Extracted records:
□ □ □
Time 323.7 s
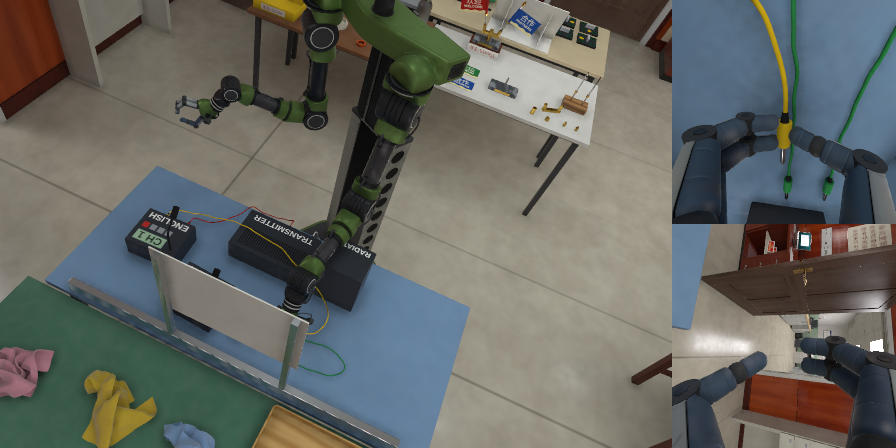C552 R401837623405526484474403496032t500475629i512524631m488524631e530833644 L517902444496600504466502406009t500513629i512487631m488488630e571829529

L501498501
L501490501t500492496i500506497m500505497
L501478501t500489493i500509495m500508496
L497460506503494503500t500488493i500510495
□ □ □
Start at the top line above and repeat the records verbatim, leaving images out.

Time 323.7 s
C552 R401837623405526484474403496032t500475629i512524631m488524631e530833644 L517902444496600504466502406009t500513629i512487631m488488630e571829529

L501498501
L501490501t500492496i500506497m500505497
L501478501t500489493i500509495m500508496
L497460506503494503500t500488493i500510495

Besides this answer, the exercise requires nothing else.